Tropes used in Double Jeopardy include:
  • Artistic License Law: As pointed out by pretty much everyone, including this column.
  • Buried Alive: How Nick tries to get rid of Libby after she tracks him down.
  • Car Fu: Libby uses her pickup truck to trash Lehman's car and drives over the sidewalk in order to get away from him.
  • Clear My Name: Libby, regarding her husband. Not only did she not kill him, he's not even dead.
  • Conveniently-Timed Attack From Behind: Nick grabs her and knocks her out (during the cemetery scene), where he had said she'd meet their son.
  • Distaff Counterpart/Gender Flip: A person wrongly convicted of murder escaping from custody, determined to track down those responsible, pursued and eventually aided by an equally determined lawman played by Tommy Lee Jones? No, this isn't The Fugitive (or another sequel), but as numerous reviews pointed out, it's essentially a female version of it.
  • Faking the Dead: Nick. And Lehman and Libby threaten to pull the same stunt on Nick, regarding her, if he does not turn over their son.
  • Hollywood Law: Ashley Judd is framed by her husband for his own murder and serves prison time. When she gets out, she hunts him down and brags that she could kill him and get away with it because she's already been convicted of that crime and double jeopardy means she can't be prosecuted for it again. Problem is, she was convicted of that crime (that is, of "murdering" him at that specific time, in that specific place). Hunting him down to another city and killing him there, then, would be another crime entirely, and thus she could be justly convicted of it. Not to mention the host of other crimes she committed, including escape from custody, assault on law enforcement, property damage, unlicensed possession of a firearm, transporting an unlicensed weapon across state lines, assault with intent to kill, violation of her parole, and probably more. Not to mention the fact that she didn't actually kill him that first time...
    • This could very well be a case of Did Not Do the Research on the part of the writers.
    • Never take legal advice from someone you meet in prison.
      • Even, or maybe especially, if they're an ex-lawyer disbarred for murder.
      • She gets lucky, in that the circumstances in which she ultimately does kill her husband could be ruled as Self defense.
    • The main problem with prosecuting her would be that the state would prosecute her for murdering someone whom they had previously proven, beyond a reasonable doubt, was dead.
    • Libby could also still be tried by jury under a lesser charge, such as second-degree murder or manslaughter.
  • Idiot Ball: Nick attempts to kill Libby by burying her alive in an above ground tomb, and he doesn't take away her gun, although in all fairness, he might not have remembered that she had one. Libby counts too, for trusting Nick during the whole cemetery scene. Of course, she was desperate to see her son, but still.
  • Kiss Diss: As Libby publicly confronts her duplicitous husband, she turns her head as he tries to kiss her, invoking "oohs" from the observing crowd.
  • Miscarriage of Justice: Ashley Judd's character is wrongly convicted of murdering her husband and spends several years in prison.
  • Prisons Are Gymnasiums: Ashley Judd (!) may not bulk up all that much, but she Took a Level In Badass -- understandable since she's gaining skilz with which to murder the husband who framed her.

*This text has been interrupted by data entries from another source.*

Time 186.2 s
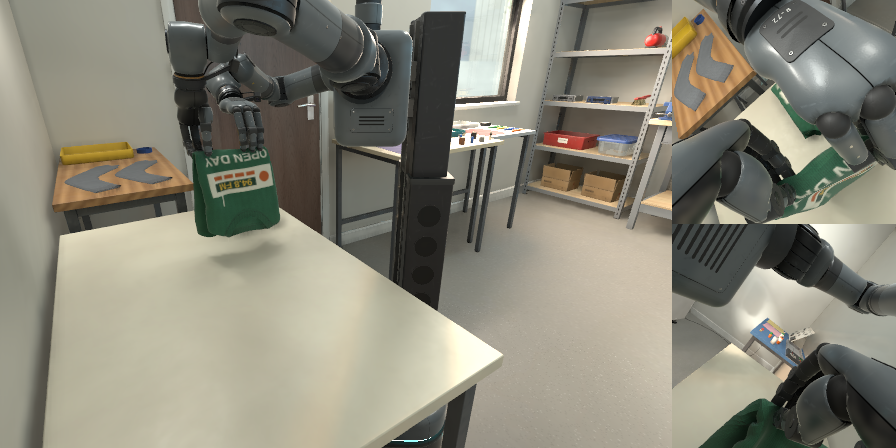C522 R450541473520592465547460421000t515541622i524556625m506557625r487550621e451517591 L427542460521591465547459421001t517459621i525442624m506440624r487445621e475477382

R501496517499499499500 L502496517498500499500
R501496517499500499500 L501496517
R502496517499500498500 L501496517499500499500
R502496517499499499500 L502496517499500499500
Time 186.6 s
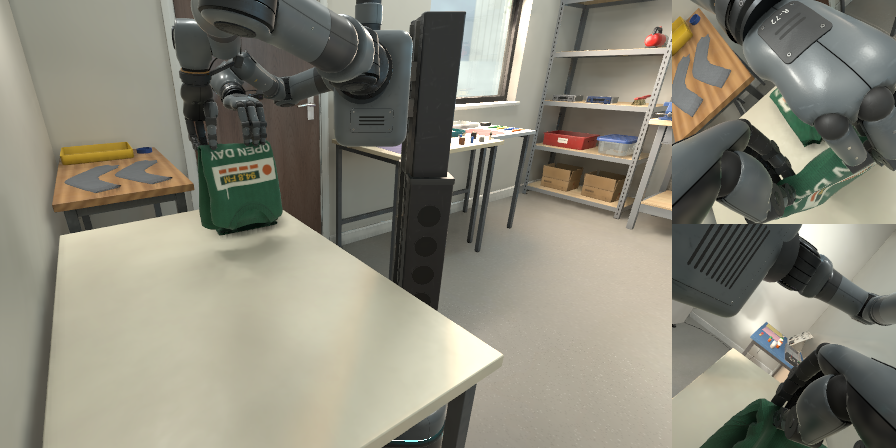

  • Steel Ear Drums: Played straight to a ridiculous level. Libby fires a gun TWICE while trapped inside a sealed coffin and merely winces slightly when in real life she'd be completely deaf.

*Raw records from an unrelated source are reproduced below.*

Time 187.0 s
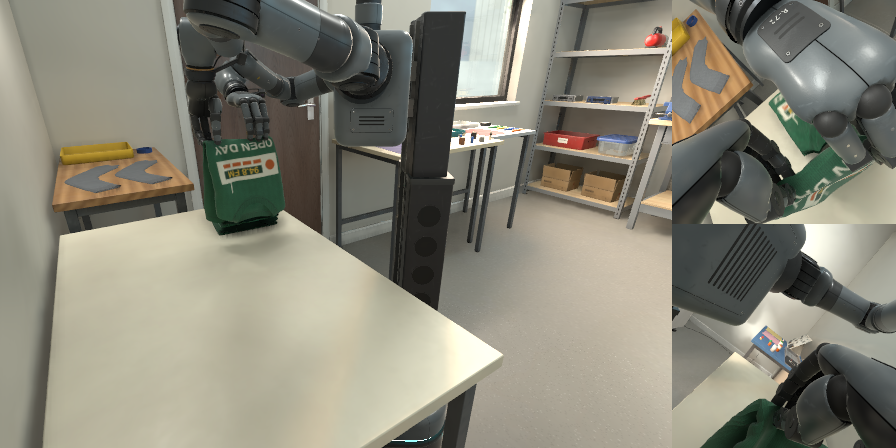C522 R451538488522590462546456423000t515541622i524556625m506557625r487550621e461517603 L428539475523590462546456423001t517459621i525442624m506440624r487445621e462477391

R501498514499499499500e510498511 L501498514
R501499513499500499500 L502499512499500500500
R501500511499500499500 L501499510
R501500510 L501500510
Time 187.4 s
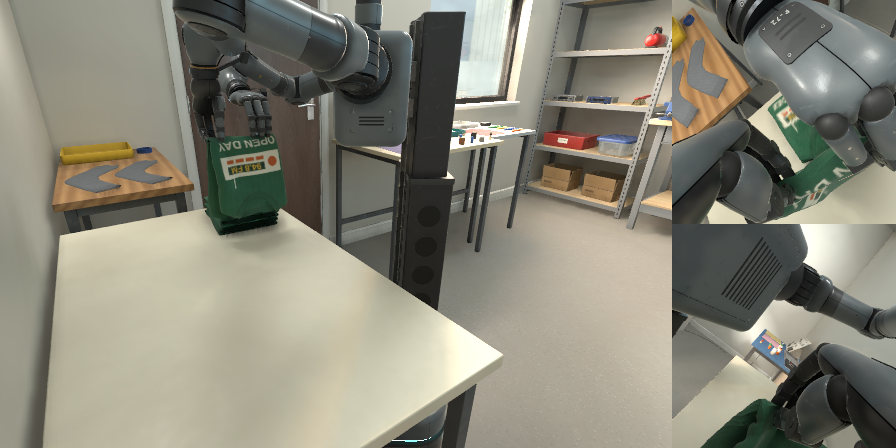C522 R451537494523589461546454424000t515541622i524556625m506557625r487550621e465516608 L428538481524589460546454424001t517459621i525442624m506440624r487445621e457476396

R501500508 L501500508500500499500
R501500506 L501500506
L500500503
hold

  • Wrongful Accusation Insurance: As discussed above, Libby commits numerous crimes in the course of tracking down her husband, whom she's planning to kill (and DOES kill, albeit by that point, it was a genuine case of self-defense rather than a revenge killing), all of which appear to have been completely disregarded by the time the film ends.
    • To be fair, in this case, it's quite possible that she might not be prosecuted given the extraordinary events involved.